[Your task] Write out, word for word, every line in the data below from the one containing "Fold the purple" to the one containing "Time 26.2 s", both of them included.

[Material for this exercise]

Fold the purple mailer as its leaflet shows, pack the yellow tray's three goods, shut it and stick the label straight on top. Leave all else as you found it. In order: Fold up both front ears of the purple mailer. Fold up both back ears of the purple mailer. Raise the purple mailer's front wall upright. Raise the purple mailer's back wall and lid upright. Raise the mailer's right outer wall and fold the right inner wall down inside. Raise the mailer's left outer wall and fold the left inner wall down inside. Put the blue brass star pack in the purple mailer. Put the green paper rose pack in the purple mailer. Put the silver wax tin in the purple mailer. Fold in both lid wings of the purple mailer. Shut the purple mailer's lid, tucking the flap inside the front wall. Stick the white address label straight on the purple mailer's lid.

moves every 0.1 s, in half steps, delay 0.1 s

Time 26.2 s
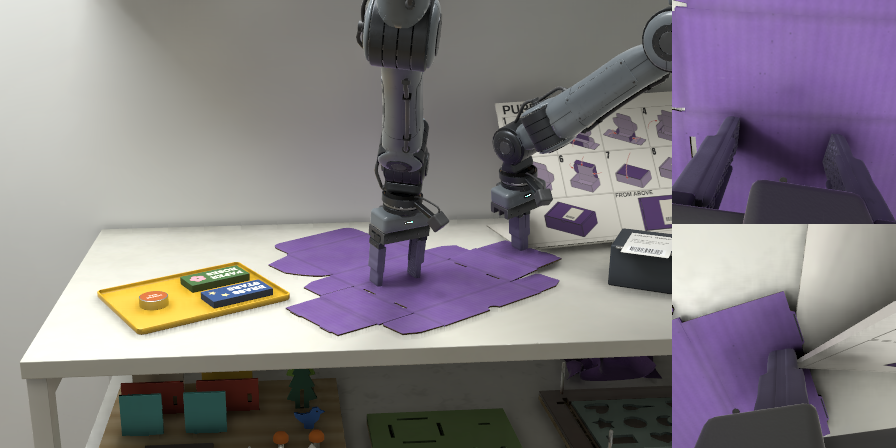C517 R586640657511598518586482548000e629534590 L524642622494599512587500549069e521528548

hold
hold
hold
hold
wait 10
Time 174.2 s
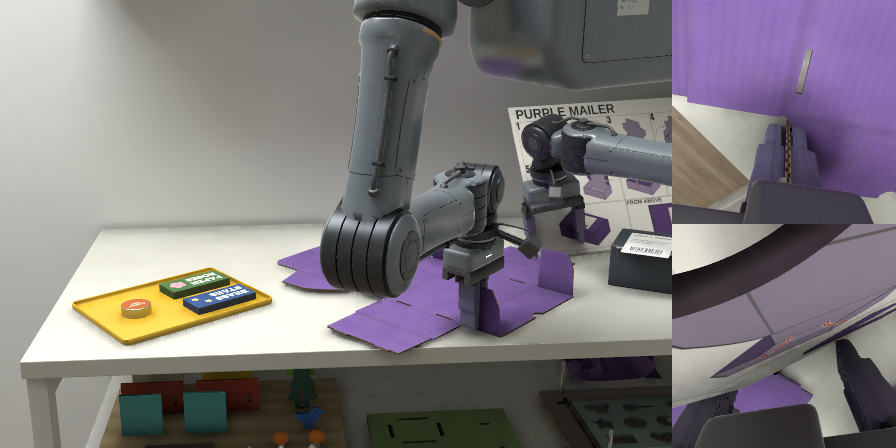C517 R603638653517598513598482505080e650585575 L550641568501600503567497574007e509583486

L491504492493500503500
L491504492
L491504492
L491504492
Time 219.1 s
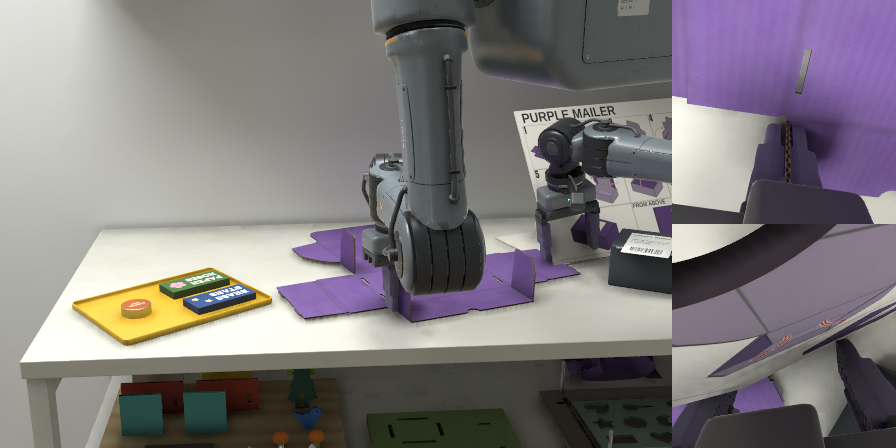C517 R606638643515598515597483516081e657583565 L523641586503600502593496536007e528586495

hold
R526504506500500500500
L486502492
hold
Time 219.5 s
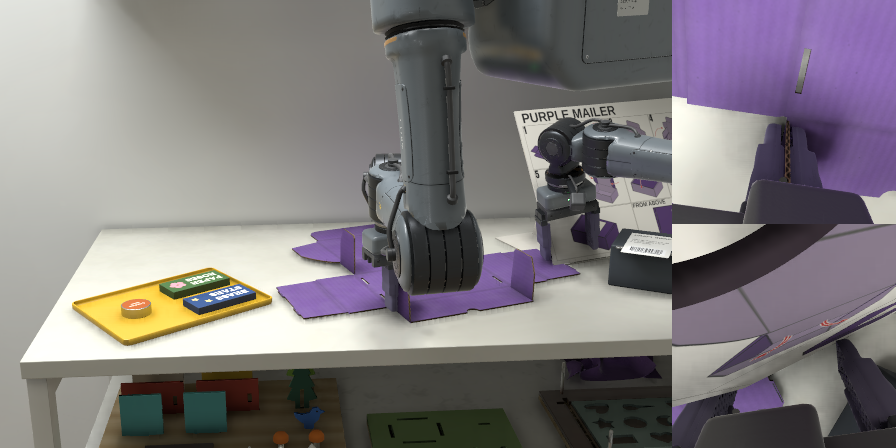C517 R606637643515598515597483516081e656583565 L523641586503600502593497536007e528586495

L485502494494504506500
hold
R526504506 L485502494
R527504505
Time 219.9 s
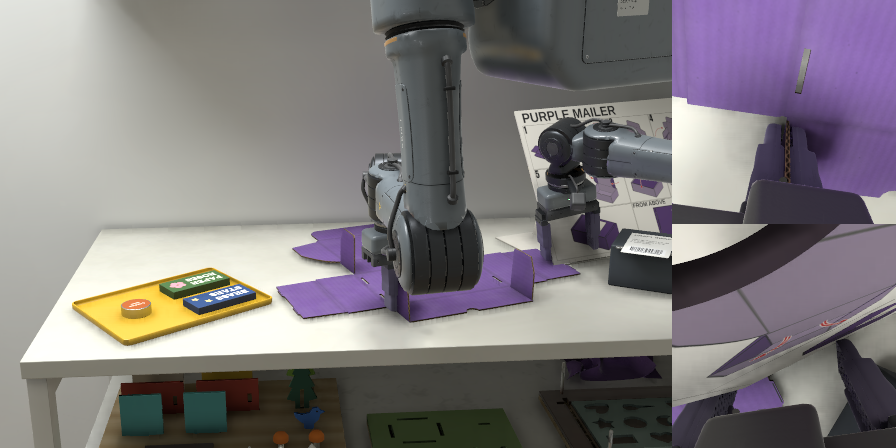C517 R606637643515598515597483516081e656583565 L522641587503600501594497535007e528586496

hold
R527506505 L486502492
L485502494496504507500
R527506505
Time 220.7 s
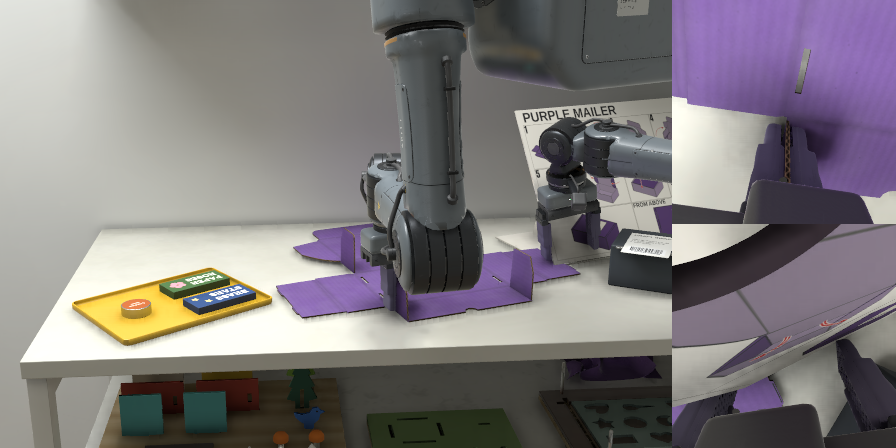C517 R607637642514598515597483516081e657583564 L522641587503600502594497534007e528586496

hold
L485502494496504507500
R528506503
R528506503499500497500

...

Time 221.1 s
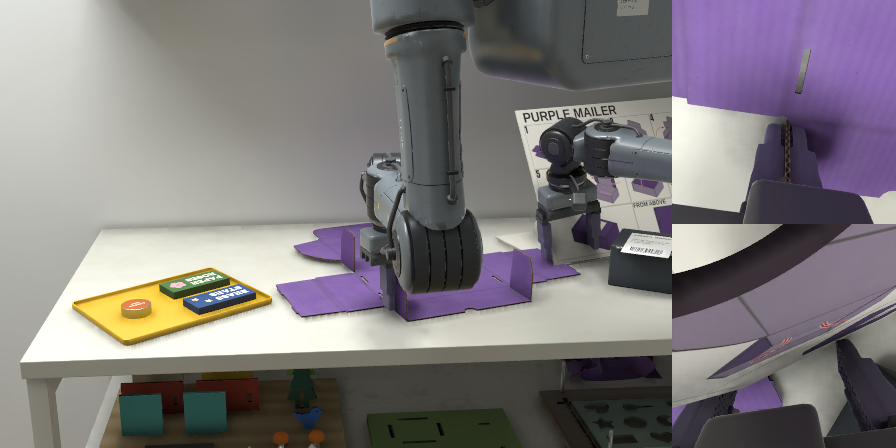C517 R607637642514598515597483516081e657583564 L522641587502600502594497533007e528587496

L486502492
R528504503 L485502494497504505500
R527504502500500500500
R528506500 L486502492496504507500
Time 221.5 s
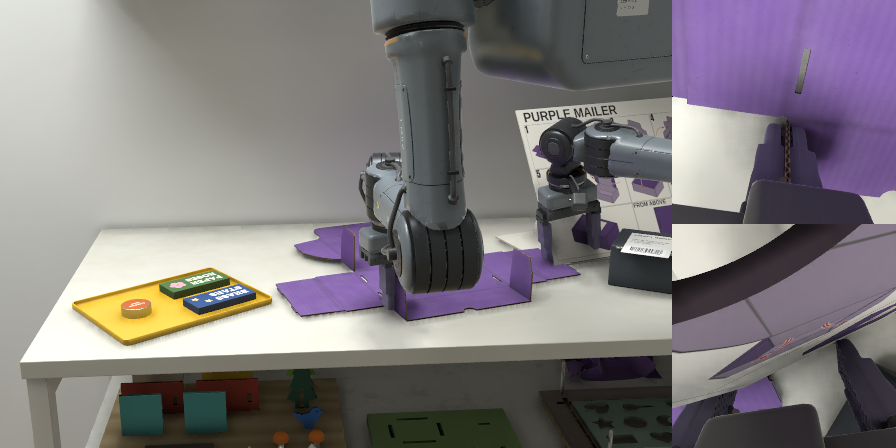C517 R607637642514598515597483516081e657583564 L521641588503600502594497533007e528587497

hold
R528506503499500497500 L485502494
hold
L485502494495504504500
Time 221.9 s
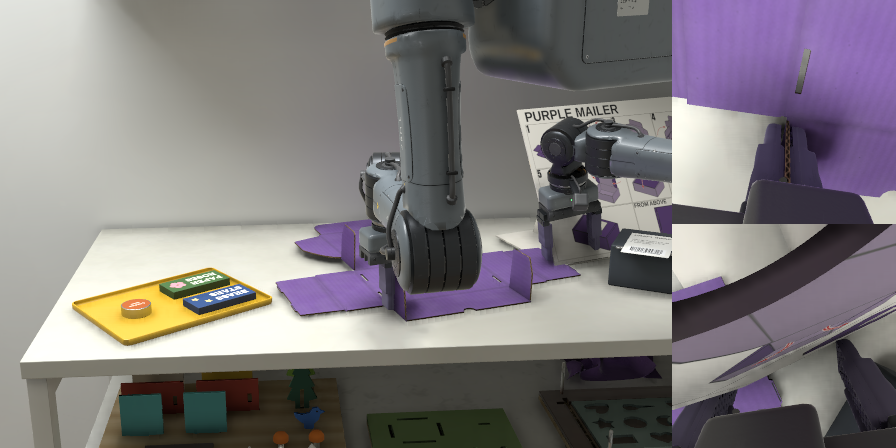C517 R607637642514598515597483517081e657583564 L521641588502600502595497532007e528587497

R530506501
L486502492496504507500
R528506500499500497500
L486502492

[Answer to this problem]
Fold the purple mailer as its leaflet shows, pack the yellow tray's three goods, shut it and stick the label straight on top. Leave all else as you found it. In order: Fold up both front ears of the purple mailer. Fold up both back ears of the purple mailer. Raise the purple mailer's front wall upright. Raise the purple mailer's back wall and lid upright. Raise the mailer's right outer wall and fold the right inner wall down inside. Raise the mailer's left outer wall and fold the left inner wall down inside. Put the blue brass star pack in the purple mailer. Put the green paper rose pack in the purple mailer. Put the silver wax tin in the purple mailer. Fold in both lid wings of the purple mailer. Shut the purple mailer's lid, tucking the flap inside the front wall. Stick the white address label straight on the purple mailer's lid.

moves every 0.1 s, in half steps, delay 0.1 s

Time 26.2 s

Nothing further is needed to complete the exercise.